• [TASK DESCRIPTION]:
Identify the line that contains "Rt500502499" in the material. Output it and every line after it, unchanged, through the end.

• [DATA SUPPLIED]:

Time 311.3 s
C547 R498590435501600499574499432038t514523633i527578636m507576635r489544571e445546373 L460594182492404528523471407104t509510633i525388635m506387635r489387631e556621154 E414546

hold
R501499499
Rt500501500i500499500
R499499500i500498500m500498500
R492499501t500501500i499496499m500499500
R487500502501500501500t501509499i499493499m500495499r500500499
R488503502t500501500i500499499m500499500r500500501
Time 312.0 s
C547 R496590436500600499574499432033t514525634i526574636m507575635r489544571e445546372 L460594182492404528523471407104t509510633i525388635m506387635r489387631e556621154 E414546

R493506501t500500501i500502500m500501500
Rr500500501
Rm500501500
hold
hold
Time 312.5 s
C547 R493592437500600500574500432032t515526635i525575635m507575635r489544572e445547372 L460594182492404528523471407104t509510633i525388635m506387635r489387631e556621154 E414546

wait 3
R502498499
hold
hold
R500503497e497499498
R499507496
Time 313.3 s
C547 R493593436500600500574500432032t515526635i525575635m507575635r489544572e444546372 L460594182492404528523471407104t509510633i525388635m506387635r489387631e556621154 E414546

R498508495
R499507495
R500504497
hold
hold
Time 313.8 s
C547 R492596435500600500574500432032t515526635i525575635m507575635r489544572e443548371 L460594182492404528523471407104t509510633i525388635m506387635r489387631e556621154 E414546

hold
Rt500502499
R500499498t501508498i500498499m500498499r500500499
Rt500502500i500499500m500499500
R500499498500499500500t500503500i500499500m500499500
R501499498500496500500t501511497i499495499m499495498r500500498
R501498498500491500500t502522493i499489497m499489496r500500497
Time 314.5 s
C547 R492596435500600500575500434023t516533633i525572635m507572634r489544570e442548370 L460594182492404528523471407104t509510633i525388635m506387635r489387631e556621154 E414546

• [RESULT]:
Rt500502499
R500499498t501508498i500498499m500498499r500500499
Rt500502500i500499500m500499500
R500499498500499500500t500503500i500499500m500499500
R501499498500496500500t501511497i499495499m499495498r500500498
R501498498500491500500t502522493i499489497m499489496r500500497
Time 314.5 s
C547 R492596435500600500575500434023t516533633i525572635m507572634r489544570e442548370 L460594182492404528523471407104t509510633i525388635m506387635r489387631e556621154 E414546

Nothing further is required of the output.